Carey Henley

No. 26
- Positions: Halfback, Return specialist

Personal information
- Born: September 8, 1936 West Point, Mississippi, U.S.
- Died: April 15, 2013 (aged 76) East Ridge, Tennessee, U.S.
- Listed height: 5 ft 10 in (1.78 m)
- Listed weight: 201 lb (91 kg)

Career information
- High school: West Point (West Point, MS)
- College: Chattanooga
- NFL draft: 1962: 21st round, 164th overall pick

Career history
- Buffalo Bills (1962);

Awards and highlights
- Second-team Little All-American (1961);

Career NFL statistics
- Rushing yards: 2
- Kickoff return yards: 90
- Stats at Pro Football Reference

= Carey Henley =

American football player and coach (1936–2013)

Carey Ernest Henley (September 24, 1936 – April 15, 2013) was an American professional football player and coach.

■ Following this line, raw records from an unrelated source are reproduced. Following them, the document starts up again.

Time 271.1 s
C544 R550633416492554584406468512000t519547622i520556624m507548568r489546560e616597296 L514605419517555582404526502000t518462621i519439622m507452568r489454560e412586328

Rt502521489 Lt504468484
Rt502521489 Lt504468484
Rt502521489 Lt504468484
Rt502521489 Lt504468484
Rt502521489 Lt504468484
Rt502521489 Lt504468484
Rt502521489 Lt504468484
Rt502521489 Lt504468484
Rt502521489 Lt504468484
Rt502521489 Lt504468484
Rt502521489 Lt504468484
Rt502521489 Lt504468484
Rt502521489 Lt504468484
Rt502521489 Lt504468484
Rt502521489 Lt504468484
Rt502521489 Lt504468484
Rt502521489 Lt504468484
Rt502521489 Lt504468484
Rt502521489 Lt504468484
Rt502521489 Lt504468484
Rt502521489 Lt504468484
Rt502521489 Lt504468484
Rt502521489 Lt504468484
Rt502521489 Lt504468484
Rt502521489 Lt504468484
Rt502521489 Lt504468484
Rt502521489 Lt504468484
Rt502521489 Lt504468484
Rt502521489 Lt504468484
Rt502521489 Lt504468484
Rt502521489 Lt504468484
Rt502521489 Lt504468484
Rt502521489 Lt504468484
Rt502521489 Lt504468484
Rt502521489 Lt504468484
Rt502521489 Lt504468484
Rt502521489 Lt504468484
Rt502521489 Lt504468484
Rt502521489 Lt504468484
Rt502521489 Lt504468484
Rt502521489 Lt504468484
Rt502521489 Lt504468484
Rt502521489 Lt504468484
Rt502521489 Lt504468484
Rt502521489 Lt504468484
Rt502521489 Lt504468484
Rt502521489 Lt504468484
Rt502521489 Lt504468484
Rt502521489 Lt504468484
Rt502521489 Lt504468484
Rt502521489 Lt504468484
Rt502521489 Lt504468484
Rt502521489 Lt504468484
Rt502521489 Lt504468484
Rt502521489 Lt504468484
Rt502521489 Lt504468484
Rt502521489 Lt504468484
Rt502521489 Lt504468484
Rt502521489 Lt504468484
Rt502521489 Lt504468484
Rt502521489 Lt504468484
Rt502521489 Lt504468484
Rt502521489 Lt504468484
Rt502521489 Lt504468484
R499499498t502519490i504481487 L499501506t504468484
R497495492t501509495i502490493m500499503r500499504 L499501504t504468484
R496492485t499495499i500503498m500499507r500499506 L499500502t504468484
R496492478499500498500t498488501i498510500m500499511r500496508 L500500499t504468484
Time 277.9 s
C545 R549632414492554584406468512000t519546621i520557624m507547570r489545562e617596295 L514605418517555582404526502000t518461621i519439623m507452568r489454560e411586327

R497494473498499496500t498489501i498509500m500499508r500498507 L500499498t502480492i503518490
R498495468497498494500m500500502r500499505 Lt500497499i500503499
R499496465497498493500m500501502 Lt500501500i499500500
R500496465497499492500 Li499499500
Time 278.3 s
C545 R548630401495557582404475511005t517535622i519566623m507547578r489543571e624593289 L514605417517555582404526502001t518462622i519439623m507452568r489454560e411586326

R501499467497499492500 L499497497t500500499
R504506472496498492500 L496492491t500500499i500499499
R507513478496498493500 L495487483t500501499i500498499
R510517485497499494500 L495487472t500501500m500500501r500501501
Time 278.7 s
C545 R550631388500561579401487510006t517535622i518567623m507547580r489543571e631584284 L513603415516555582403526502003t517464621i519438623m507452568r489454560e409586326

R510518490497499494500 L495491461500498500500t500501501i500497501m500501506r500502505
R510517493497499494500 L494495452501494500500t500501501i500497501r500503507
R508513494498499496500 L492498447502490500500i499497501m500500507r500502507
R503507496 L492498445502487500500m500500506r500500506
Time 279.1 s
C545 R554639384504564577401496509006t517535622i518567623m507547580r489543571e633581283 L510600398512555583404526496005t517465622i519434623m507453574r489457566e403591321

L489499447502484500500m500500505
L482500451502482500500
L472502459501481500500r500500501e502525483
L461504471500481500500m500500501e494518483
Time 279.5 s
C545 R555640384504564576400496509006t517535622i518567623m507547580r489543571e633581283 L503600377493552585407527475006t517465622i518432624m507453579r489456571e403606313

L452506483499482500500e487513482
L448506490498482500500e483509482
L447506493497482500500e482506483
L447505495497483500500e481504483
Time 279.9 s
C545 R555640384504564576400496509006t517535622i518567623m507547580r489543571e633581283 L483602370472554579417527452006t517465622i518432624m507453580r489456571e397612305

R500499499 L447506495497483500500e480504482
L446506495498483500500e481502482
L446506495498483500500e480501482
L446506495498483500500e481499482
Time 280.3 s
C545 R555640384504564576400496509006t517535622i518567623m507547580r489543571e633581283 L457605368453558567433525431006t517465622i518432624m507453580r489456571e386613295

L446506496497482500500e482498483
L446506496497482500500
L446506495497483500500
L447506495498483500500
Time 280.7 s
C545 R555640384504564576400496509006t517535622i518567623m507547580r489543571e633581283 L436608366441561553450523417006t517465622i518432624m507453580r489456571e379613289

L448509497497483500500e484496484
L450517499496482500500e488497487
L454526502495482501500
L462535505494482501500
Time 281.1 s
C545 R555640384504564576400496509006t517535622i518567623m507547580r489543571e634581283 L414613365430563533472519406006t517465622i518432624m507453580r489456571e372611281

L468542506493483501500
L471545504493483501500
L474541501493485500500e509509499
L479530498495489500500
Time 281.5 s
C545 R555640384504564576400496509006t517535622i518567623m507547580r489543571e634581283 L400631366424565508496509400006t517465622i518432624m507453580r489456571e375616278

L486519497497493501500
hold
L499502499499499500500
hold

Henley was born on September 24, 1936, in West Point, Mississippi, where he graduated from West Point High School in 1955. He served two years in the United States Marine Corps, where he played football for Camp LeJeune. He attended the University of Tennessee at Chattanooga, where he was captain of the 1961 Chattanooga Moccasins football team. In 1962, he played in one game in the American Football League (AFL) for the Buffalo Bills on September 30 against the Dallas Texans. Henley died on April 15, 2013.

Henley earned a master's degree from Middle Tennessee State University. He worked for the public schools of Chattanooga, Tennessee for 30 years, coaching and teaching at Kirkman Technical High School, Brainerd High School and Tyner High School.